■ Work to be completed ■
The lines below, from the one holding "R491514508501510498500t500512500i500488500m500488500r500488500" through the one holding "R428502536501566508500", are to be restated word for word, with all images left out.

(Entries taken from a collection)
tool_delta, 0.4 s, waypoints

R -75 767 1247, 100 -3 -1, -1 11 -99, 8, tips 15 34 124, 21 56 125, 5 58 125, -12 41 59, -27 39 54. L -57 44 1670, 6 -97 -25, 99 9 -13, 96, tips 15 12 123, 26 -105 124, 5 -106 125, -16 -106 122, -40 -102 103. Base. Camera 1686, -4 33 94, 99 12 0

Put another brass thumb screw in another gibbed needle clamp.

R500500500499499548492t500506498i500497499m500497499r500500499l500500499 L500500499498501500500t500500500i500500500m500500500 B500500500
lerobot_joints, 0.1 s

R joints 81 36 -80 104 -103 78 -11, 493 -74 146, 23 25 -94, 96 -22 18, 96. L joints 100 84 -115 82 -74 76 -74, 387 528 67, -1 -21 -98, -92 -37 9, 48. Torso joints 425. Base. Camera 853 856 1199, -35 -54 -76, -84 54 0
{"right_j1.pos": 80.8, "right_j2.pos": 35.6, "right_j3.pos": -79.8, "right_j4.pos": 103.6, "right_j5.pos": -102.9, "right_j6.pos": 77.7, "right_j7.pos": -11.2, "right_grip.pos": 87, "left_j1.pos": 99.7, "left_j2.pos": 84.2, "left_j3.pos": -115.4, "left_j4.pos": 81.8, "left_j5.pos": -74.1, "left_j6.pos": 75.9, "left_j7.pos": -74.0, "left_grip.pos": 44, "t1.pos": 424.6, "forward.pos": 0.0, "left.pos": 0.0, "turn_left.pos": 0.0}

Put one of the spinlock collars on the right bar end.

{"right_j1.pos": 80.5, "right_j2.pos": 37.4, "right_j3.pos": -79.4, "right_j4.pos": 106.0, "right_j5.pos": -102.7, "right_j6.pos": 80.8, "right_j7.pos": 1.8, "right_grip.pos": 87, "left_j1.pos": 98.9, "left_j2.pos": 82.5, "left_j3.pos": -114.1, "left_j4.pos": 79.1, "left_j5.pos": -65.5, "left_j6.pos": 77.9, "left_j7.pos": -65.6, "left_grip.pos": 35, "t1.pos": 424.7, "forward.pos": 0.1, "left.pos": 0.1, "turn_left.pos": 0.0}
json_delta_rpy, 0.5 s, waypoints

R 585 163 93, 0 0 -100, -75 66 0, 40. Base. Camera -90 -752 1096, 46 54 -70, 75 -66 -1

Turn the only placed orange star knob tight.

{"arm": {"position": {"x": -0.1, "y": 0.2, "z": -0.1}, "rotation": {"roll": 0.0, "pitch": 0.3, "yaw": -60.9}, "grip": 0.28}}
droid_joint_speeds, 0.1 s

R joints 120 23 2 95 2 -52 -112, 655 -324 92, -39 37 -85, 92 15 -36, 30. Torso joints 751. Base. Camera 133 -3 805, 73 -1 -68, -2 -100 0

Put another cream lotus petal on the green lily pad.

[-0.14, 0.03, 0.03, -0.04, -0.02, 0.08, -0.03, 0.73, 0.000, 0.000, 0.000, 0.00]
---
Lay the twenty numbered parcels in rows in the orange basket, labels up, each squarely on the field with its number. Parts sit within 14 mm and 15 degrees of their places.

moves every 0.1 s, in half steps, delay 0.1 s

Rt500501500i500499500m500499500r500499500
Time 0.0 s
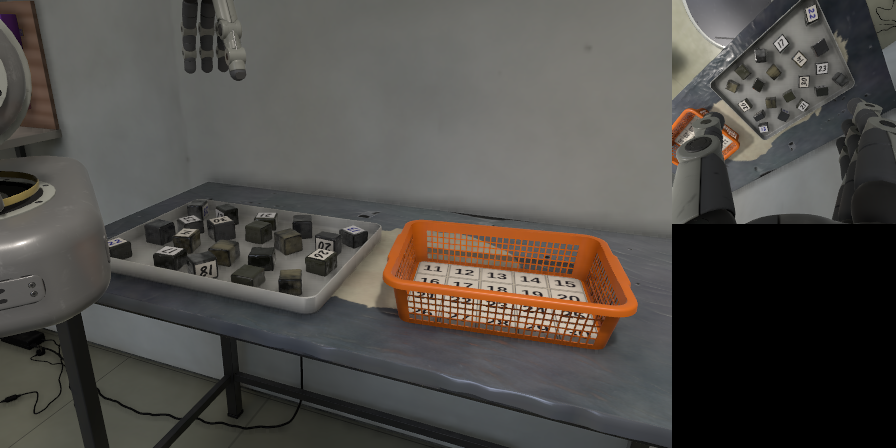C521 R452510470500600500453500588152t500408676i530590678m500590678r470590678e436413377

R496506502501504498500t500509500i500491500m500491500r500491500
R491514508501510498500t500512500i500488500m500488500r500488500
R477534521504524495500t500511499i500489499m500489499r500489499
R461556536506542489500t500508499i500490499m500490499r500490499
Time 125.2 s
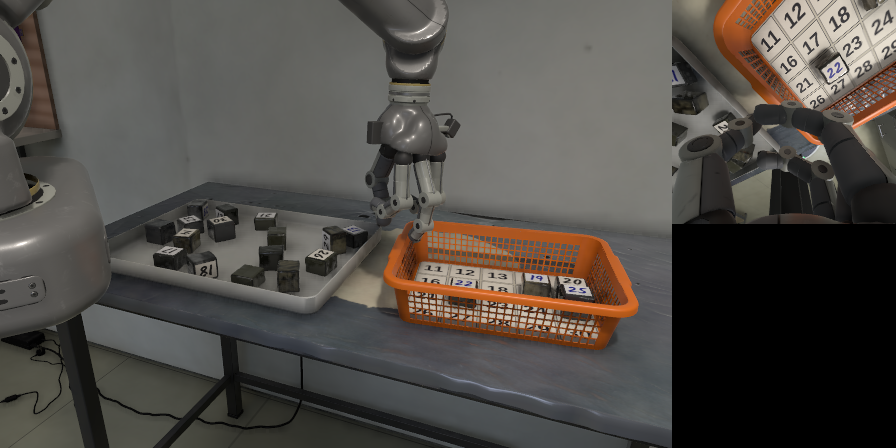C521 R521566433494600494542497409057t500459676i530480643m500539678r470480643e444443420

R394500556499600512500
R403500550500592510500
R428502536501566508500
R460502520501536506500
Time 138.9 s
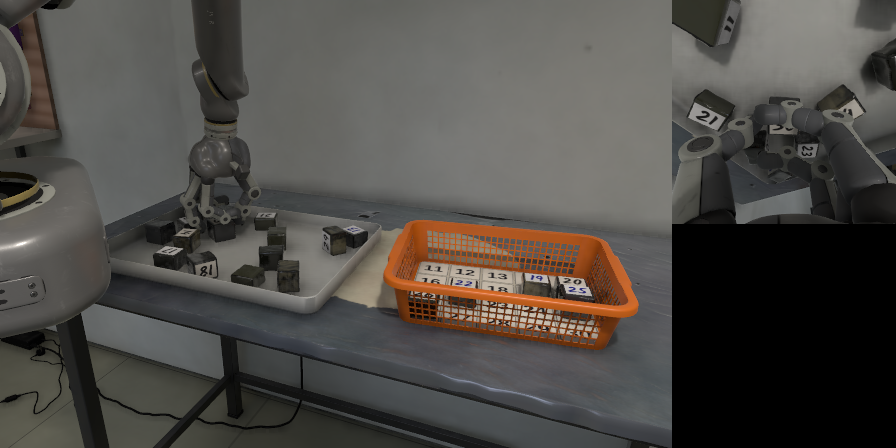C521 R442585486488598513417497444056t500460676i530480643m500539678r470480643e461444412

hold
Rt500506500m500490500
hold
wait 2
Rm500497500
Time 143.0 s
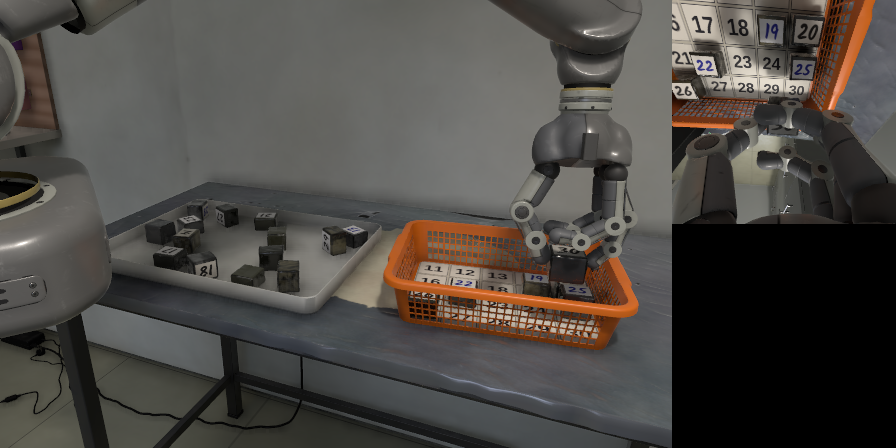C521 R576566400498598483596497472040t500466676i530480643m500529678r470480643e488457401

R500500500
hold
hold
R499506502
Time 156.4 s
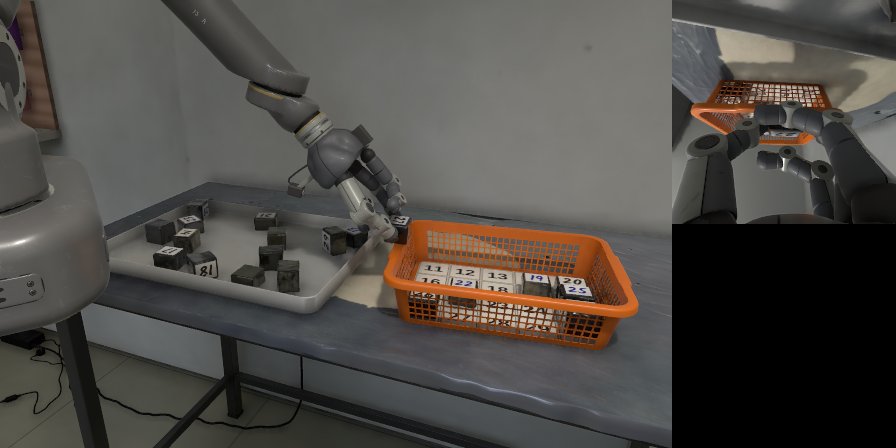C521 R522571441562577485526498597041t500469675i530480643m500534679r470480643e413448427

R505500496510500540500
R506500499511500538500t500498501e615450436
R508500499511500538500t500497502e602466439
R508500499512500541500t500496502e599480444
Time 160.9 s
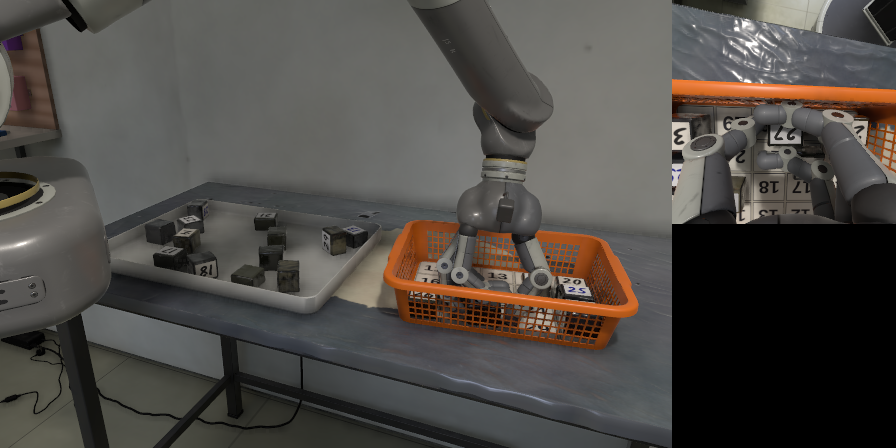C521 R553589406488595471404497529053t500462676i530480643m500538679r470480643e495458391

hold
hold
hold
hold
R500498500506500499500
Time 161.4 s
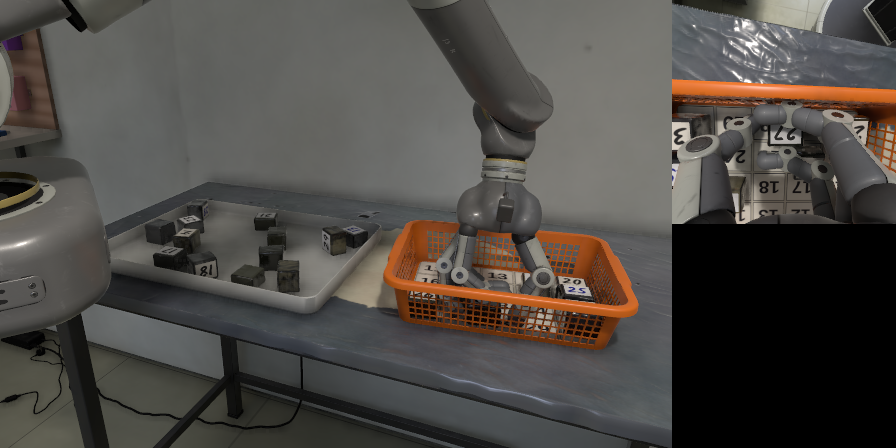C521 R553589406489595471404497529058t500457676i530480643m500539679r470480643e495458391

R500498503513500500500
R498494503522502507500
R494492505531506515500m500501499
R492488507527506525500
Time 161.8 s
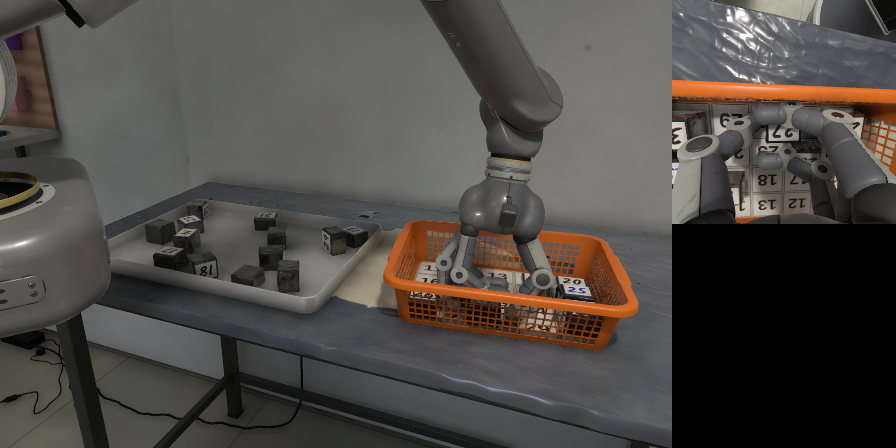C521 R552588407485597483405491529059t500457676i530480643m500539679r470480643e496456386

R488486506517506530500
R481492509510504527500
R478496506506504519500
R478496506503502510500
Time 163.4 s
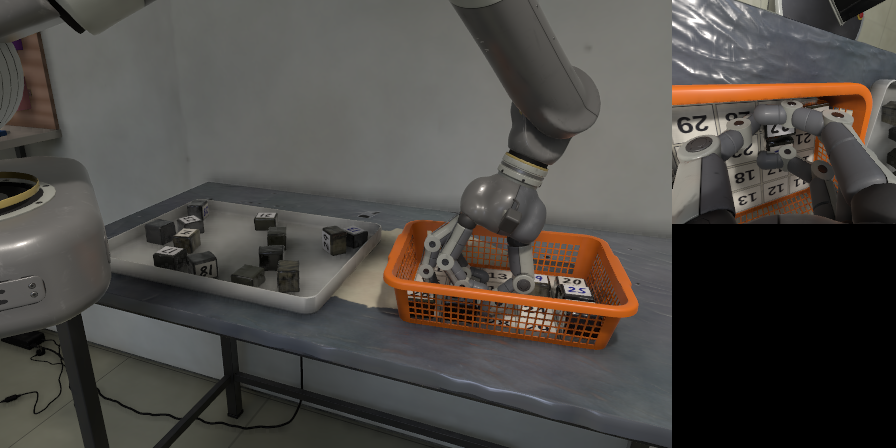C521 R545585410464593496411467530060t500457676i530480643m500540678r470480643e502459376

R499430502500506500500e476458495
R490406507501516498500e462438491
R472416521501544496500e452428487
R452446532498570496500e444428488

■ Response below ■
R491514508501510498500t500512500i500488500m500488500r500488500
R477534521504524495500t500511499i500489499m500489499r500489499
R461556536506542489500t500508499i500490499m500490499r500490499
Time 125.2 s
C521 R521566433494600494542497409057t500459676i530480643m500539678r470480643e444443420

R394500556499600512500
R403500550500592510500
R428502536501566508500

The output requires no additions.